Часть 40 из 44 В начало
Для доступа к библиотеке пройдите авторизацию
Губы майора беззвучно зашевелились. Материться вслух он не хотел, но и держать в себе никаких сил не было.
– Ну ты даёшь, – выдавил он наконец. – То есть я – бестелесная матрица, Платина в капсуле, руки у тебя отсутствуют, считай, как класс… и при этом ты коммерцию крутишь, и с кем – с Бельмастым!
– Не будьте слишком придирчивы, майор, – лениво вступил Трейси. – Операция получилась довольно затратная, а Агата сделала ее прибыльной. Только и всего.
Переждал возмущенное «Только и всего?!», чмокнул девушку в негодующе подрагивающий кончик носа и продолжил:
– И вообще, жаль, что вы не присутствовали при торге. Мы с помощником Кертиса прикинулись мебелью, чтобы случайно не зацепило… и не знаю, как Франц, а я наслаждался.
– Не сомневаюсь, – проворчал Дима. – Вот только как мне прикажете вставлять в отчёт участие Кертиса? Он ведь числится в ликвидированных…
Успокоившаяся Агата победно усмехнулась:
– Зато Нед Молбери не числится.
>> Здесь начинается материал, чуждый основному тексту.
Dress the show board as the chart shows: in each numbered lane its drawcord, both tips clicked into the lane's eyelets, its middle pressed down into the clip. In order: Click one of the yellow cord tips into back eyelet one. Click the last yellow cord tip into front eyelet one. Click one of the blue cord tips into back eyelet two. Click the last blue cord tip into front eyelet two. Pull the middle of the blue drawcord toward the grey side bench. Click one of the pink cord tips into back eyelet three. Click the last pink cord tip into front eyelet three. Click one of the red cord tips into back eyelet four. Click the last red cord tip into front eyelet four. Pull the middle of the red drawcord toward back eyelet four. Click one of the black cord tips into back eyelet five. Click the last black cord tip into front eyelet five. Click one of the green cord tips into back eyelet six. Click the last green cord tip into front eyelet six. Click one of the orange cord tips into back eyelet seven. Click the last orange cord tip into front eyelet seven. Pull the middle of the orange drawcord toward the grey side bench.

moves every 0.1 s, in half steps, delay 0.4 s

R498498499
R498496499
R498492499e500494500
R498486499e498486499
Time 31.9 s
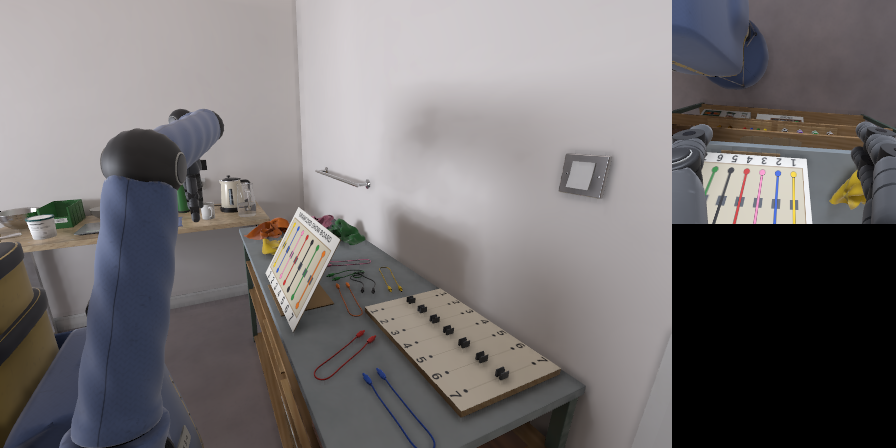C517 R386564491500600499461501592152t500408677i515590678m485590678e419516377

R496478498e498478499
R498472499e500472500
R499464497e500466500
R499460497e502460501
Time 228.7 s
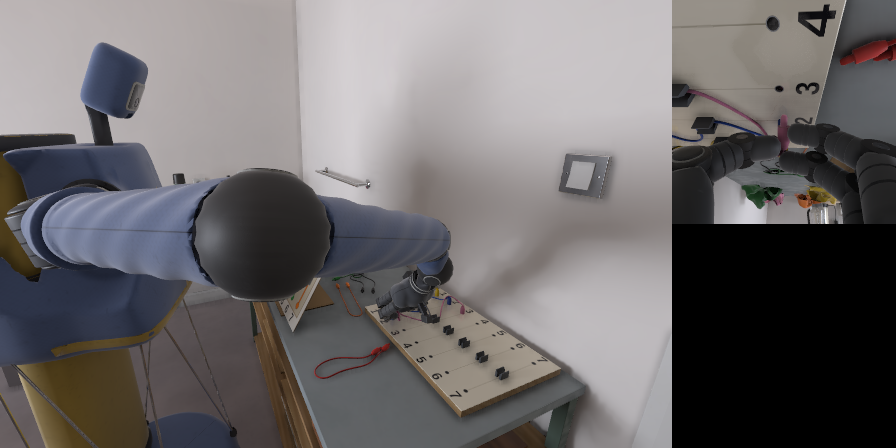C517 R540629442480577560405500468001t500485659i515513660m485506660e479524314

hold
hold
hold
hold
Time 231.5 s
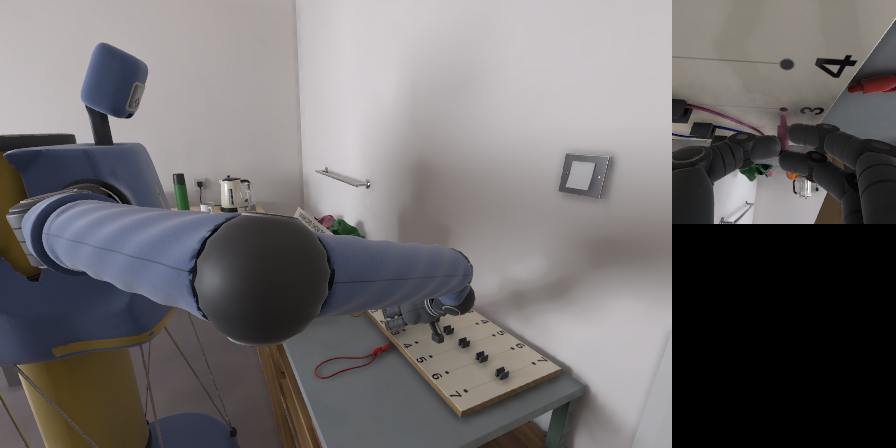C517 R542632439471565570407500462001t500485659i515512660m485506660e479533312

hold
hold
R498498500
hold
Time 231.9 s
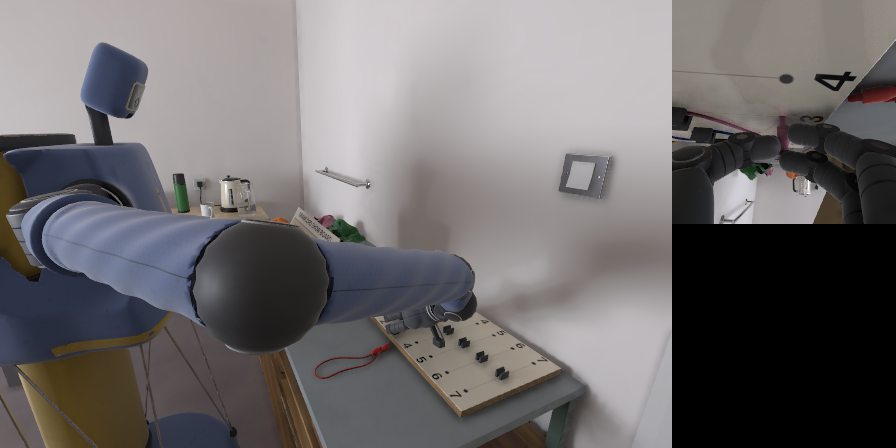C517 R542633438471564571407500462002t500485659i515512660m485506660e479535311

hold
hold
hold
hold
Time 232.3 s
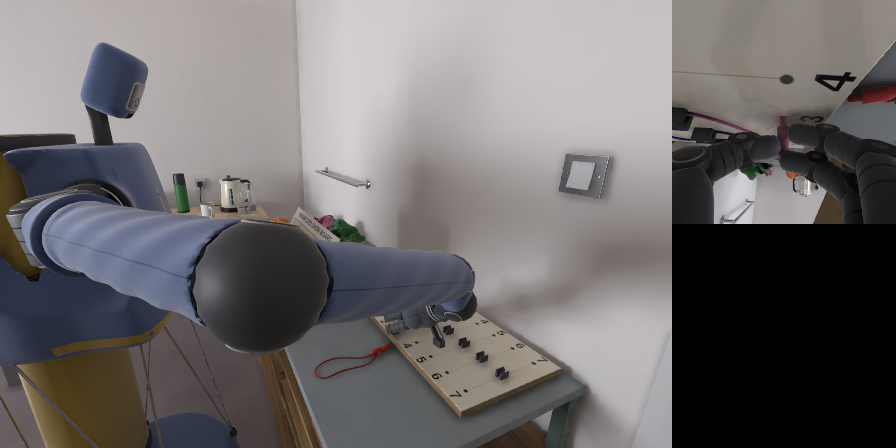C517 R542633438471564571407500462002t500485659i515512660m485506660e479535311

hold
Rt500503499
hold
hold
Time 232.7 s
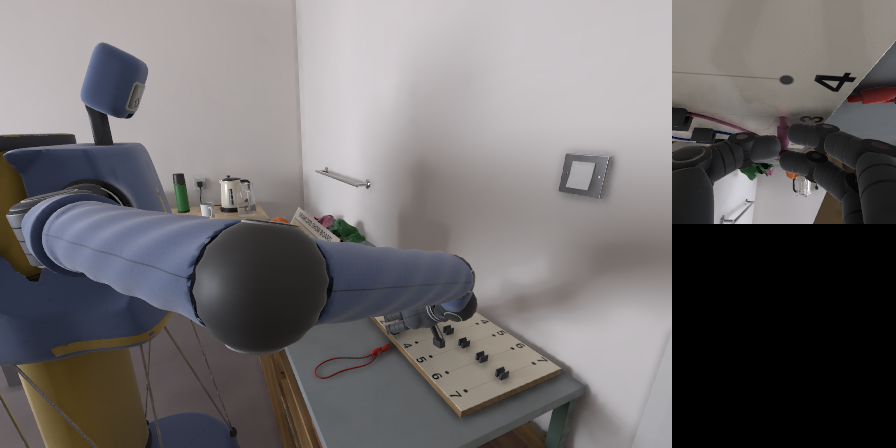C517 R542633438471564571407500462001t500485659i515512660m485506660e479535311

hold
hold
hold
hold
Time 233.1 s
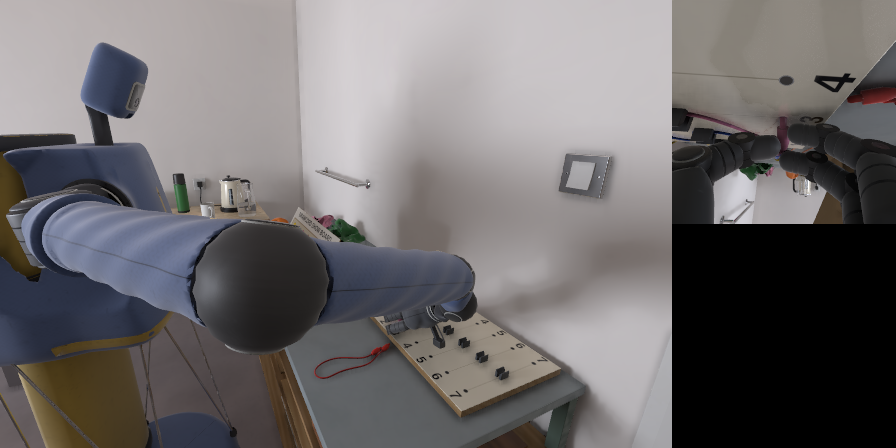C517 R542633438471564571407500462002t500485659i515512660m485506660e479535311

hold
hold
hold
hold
Потому хотя бы, что ничем перед Империей не провинился. Договорённость имеется, мы всё обсудили, ещё когда я на Манки загорала в ожидании твоей тушки. Ну правда, командир, не хочу я Тони подставлять. От дел он отошёл, нам помог… не надо, а?
– Да как по мне – пусть живёт, старый мерзавец… только вы хотя бы сами в показаниях не запутайтесь. Папа уж точно захочет всех вас послушать. К вам это тоже относится, Анатоль. Если вы откажетесь от беседы, мне будет не так просто, как хотелось бы. А если согласитесь… Горин – тот ещё персонаж.
– А вот это уже моя забота, командир, – спокойно отозвалась Агата и зевнула, деликатно прикрывая рот кончиками пальцев. – Не переживай, я знаю, что делать.
Нельзя сказать, что капитан Борис Фельдблюм, отряженный генералом Гориным встретить майора Десницу и его людей в Свободном, был зол. Скорее, раздражён. Во-первых, он вообще недолюбливал штатских, которые осмеливались вести себя так, словно разведка Империи им не указ. Во-вторых, у этих конкретных штатских были для такого поведения основания столь непрошибаемые, что капитану оставалось только бессильно скрипеть зубами.
Всё началось с того, что у шлюзовых ворот, ведущих на причальный терминал, к которому пристыковался «Misty Hedgehog», он оказался не первым. И, кстати, не вторым. Когда капитан подошел к воротам, там уже тщательно скрывал скуку невысокий господин, сложением более всего напоминающий очень мускулистого Колобка. Господина сопровождали четверо секьюрити, чьи фигуры отличались от комплекции явного начальника в сторону ещё большего шкафоподобия.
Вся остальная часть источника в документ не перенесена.